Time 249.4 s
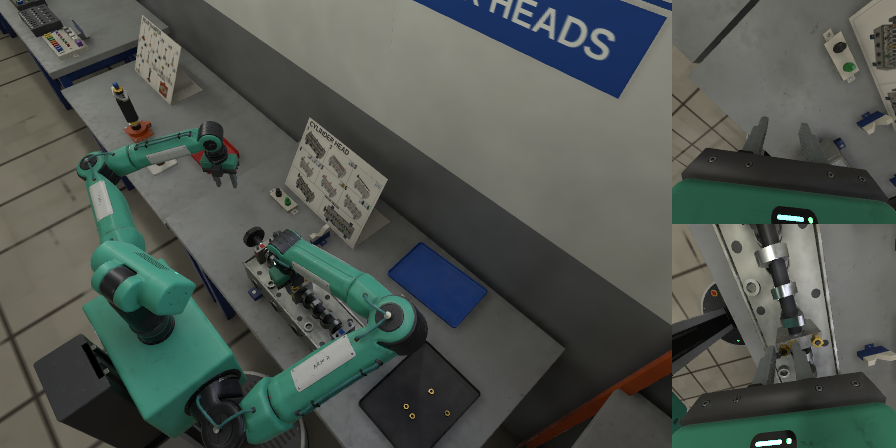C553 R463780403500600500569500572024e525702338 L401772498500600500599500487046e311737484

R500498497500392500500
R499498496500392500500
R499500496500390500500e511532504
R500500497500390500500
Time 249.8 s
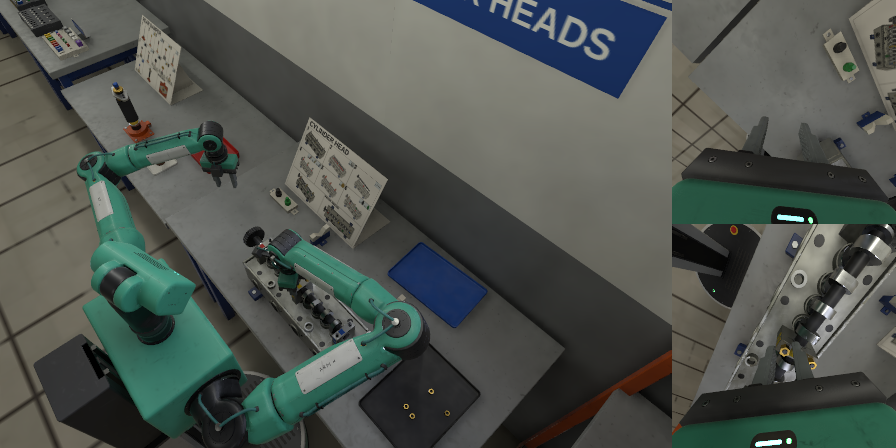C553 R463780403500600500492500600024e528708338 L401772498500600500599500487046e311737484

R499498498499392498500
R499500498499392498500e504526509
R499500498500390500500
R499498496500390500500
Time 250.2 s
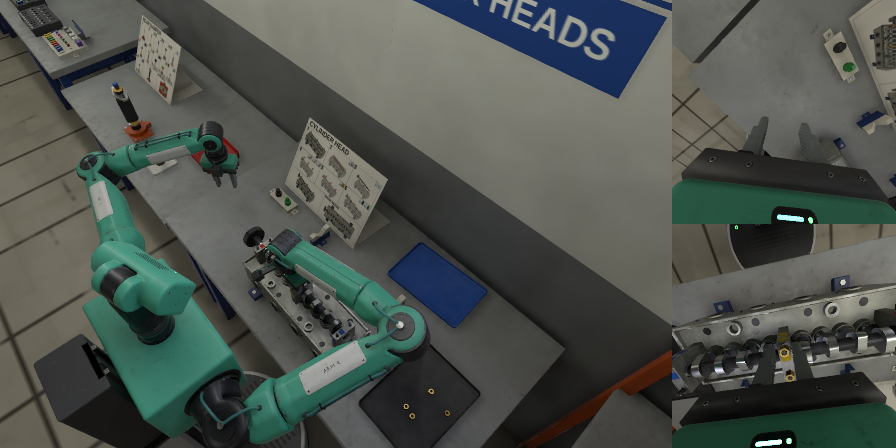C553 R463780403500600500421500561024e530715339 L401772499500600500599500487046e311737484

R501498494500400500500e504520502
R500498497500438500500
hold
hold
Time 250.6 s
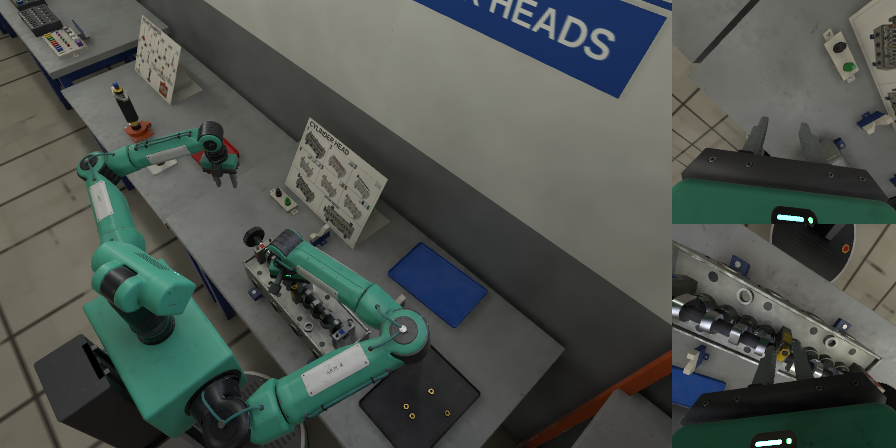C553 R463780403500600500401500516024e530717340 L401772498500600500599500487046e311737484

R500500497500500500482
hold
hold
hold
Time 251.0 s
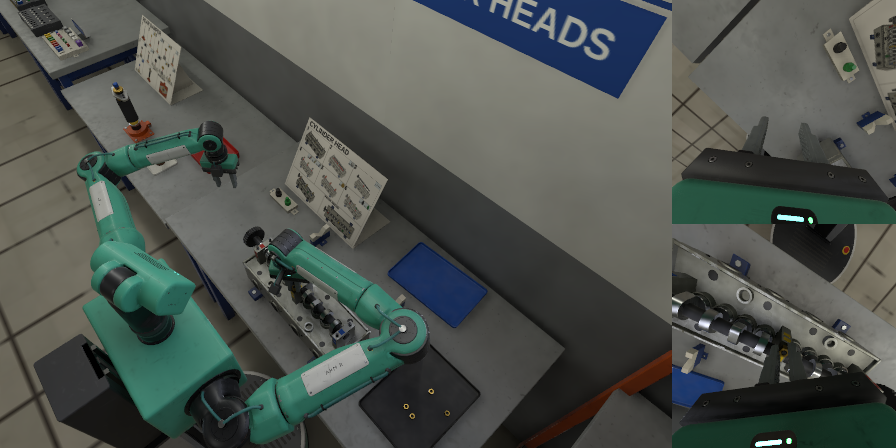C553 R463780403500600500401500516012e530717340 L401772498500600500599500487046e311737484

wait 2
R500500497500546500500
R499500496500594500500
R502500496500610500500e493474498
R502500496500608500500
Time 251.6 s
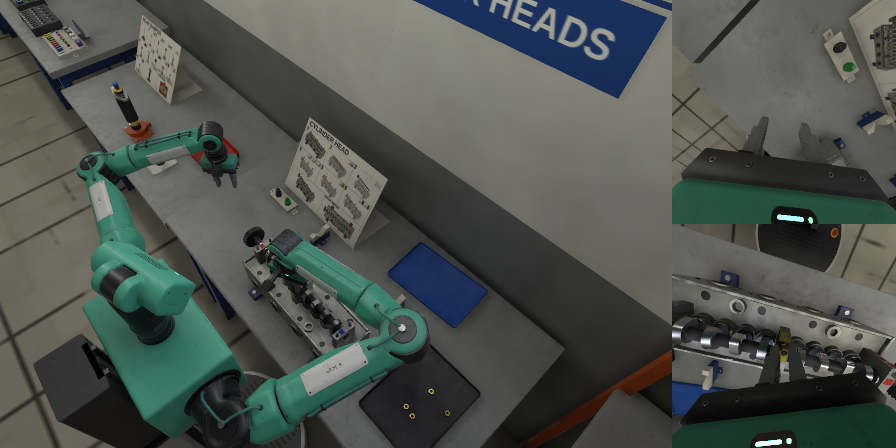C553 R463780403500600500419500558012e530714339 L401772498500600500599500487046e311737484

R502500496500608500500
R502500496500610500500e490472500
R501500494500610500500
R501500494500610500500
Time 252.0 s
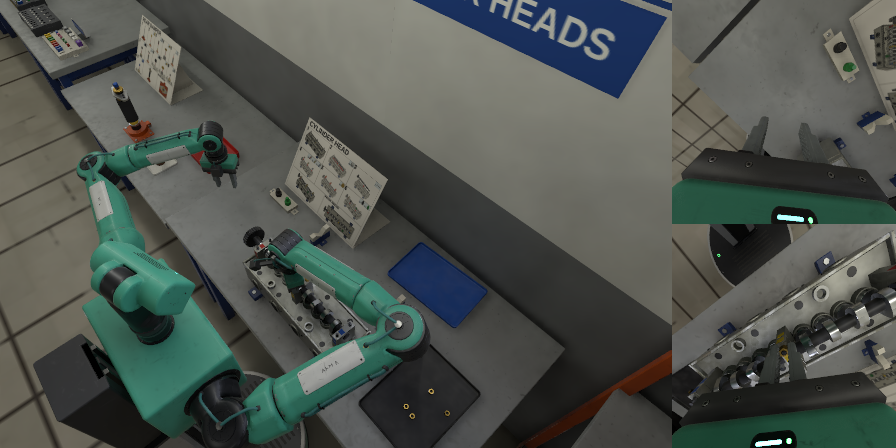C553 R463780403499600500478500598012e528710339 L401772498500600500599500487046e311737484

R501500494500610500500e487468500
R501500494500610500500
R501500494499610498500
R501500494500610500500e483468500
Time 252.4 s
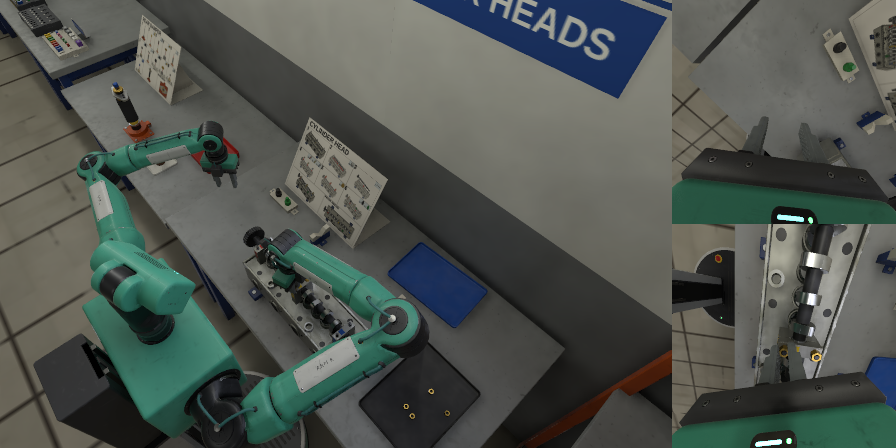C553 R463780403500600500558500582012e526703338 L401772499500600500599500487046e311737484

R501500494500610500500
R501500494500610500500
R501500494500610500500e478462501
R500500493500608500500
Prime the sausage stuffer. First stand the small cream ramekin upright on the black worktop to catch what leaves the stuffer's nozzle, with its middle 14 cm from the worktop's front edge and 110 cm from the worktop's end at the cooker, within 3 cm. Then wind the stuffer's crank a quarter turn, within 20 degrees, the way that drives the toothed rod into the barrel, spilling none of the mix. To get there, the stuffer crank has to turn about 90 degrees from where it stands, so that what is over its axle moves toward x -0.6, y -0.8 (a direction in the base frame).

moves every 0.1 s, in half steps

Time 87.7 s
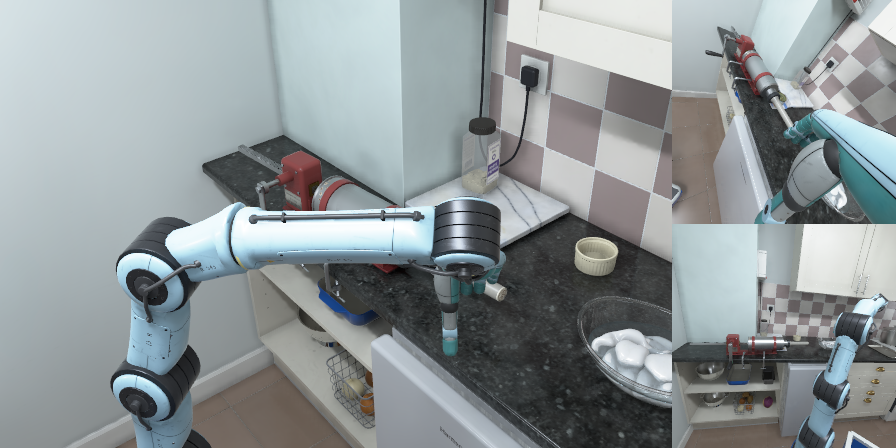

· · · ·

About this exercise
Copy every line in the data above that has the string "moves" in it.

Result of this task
Prime the sausage stuffer. First stand the small cream ramekin upright on the black worktop to catch what leaves the stuffer's nozzle, with its middle 14 cm from the worktop's front edge and 110 cm from the worktop's end at the cooker, within 3 cm. Then wind the stuffer's crank a quarter turn, within 20 degrees, the way that drives the toothed rod into the barrel, spilling none of the mix. To get there, the stuffer crank has to turn about 90 degrees from where it stands, so that what is over its axle moves toward x -0.6, y -0.8 (a direction in the base frame).
moves every 0.1 s, in half steps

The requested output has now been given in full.